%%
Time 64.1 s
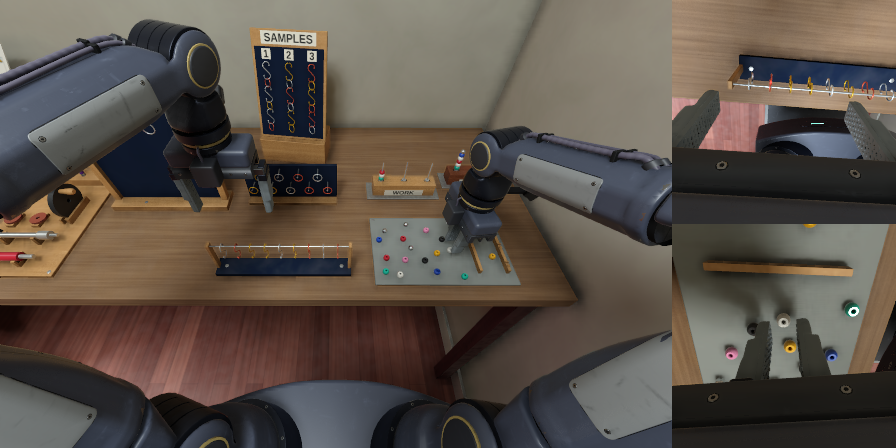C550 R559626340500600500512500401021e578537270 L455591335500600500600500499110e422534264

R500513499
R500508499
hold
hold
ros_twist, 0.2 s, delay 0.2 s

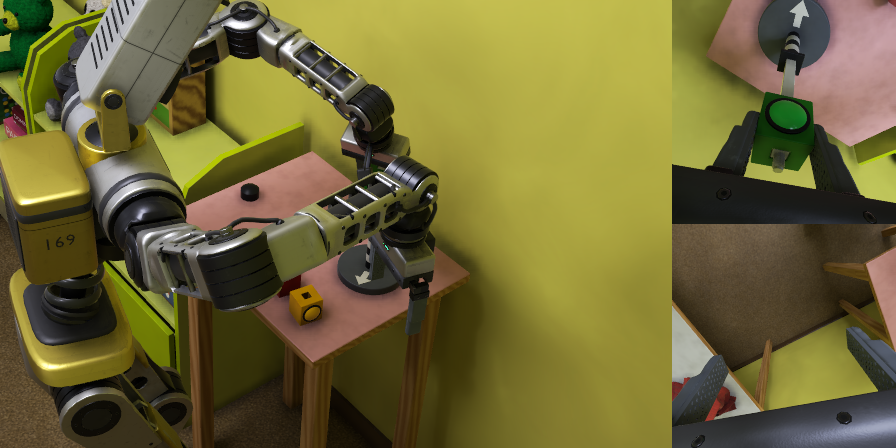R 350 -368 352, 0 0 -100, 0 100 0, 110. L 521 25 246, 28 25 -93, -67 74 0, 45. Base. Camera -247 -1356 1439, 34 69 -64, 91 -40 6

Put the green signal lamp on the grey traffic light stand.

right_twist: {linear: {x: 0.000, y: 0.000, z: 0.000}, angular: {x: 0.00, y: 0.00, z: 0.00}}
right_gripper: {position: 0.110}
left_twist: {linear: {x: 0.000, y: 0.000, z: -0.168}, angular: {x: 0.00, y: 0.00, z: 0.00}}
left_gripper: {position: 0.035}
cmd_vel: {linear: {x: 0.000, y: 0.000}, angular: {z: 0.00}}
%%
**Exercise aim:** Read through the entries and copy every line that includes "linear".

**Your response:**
right_twist: {linear: {x: 0.000, y: 0.000, z: 0.000}, angular: {x: 0.00, y: 0.00, z: 0.00}}
left_twist: {linear: {x: 0.000, y: 0.000, z: -0.168}, angular: {x: 0.00, y: 0.00, z: 0.00}}
cmd_vel: {linear: {x: 0.000, y: 0.000}, angular: {z: 0.00}}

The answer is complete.